Michelle is aware she can’t keep Keegan wrapped in cotton wool, no matter how much she’d like to.
“We have nearly lost him so many times, but I have decided to let him have a life,” she explains.
“When he was seven, he had an accident at school and it took me 20 minutes to resuscitate him. He was knocked over and his skull is still so delicate, he hit his head and it was instant arrest. It was the third time I have resuscitated him.
“Keegan had two weeks in HDU with two brain bleeds. At that point, we were told every trauma you have compounds, so next time there’s a greater chance we won’t get him back.
“I didn’t want him going anywhere without me. But I’m slowly letting him do more.We talk about realistic boundaries and taking control of what you can. Putting safety nets around him but not constraining him.”
That’s included snow-boarding in Queenstown, school cross-countries and competing in the Tough Guy challenge, an extreme off-road running event.

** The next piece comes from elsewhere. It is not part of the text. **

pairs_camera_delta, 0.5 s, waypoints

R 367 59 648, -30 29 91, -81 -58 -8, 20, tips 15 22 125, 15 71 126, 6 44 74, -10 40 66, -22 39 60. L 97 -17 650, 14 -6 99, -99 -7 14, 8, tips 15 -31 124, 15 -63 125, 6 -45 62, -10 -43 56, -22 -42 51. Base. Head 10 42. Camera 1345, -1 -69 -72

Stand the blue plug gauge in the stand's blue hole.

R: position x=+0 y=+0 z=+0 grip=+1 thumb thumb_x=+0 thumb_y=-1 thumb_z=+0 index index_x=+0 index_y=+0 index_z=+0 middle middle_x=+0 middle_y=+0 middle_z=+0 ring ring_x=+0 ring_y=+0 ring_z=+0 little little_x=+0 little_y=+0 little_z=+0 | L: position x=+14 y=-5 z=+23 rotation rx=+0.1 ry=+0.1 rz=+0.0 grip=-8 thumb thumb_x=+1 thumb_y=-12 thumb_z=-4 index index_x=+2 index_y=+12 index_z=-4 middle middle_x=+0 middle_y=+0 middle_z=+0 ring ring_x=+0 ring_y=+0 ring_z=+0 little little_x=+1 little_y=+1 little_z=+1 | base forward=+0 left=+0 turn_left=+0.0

“Keegan has plenty of reasons to not do things, but he gives everything a go,” Michelle says proudly. “Tough Guy nearly killed me – I had to do it with him, with a Medipak on my back. Those ‘realistic boundaries’ are pretty broad!”
And now it’s time for Michelle to be her own person.
“I was Keegan’s teacher aid for all of his school life until last year. Me leaving his high school was the biggest thing I’ve ever done.
“But I take time for me now. For the first time I am not only Keegan’s mother – I am also Michelle and that is so great.”